3. Finally, if there is no statute that excludes the entire amount, determine the value of the benefit to include in the executive’s gross compensation. “Fringe benefits are generally valued at the amount the employee would have to pay for the benefit in an arm’s length transaction” the IRS explains.

If you do get audited, you may have to undergo a rigorous IRS review. Here are some of the steps the IRS recommends auditors take in examining executive compensation and fringe benefits:

Request a list of corporate executives and officers to identify the highly compensated employees. Determine who is responsible for approving and processing payments to them.

Review the minutes of meetings concerning executive compensation. Look for decisions and instructions about the treatment of fringe benefits. Identify all payments to, or on behalf of, executives and officers.

Inspect employment contracts and severance agreements to identify salaries and benefits.

Examine loan agreements between the corporation and executives and officers.

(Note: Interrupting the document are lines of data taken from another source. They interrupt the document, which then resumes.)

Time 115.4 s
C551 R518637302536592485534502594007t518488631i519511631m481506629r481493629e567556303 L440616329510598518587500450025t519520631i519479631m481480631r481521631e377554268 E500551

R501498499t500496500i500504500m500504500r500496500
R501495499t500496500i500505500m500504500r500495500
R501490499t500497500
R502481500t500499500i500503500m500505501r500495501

Check samples of monthly expense reports submitted by executives.

Search accounts payable records for the names, titles, and Social Security numbers of executives, in order to determine if payments made to them were included on their Forms W-2 or 1099.

Examine any documents filed with the Securities and Exchange Commission, such as Form 10-K, to identify compensation issues.

Ask for a list of payroll codes or other accounting codes which might be used for executive expenses, in order to identify payments which may be taxable.

Look at certain items on the tax return to see if fringe benefits have been claimed. For example, under Travel and Entertainment, Schedule M-1, Rent, and the line item “Other Deductions.”

Under the IRS Microscope:
Executive Fringe Benefits

  • Athletic Skyboxes and Cultural Entertainment Suites;
  • Awards/  Bonuses;
  • Club Memberships;
  • Corporate Credit Cards;
  • Employee Discounts;
  • Employer-Paid Parking;
  • Executive Dining Room;
  • Financial Planning;
  • Loans;
  • Paid Vacations;
  • Relocation Costs;
  • Transportation/ Company Cars/ Chauffeurs;
  • Spousal/ Dependent Travel;
  •  Private Jet Use;
  • Transfer of Property (such as real estate, stock, computers and furniture.

When it comes to executive compensation, getting the details right and staying in compliance can be a daunting task. Consult with your tax advisor to ensure your company’s executive compensation plans are in line with the Internal Revenue Code and the regulations set forth by the IRS.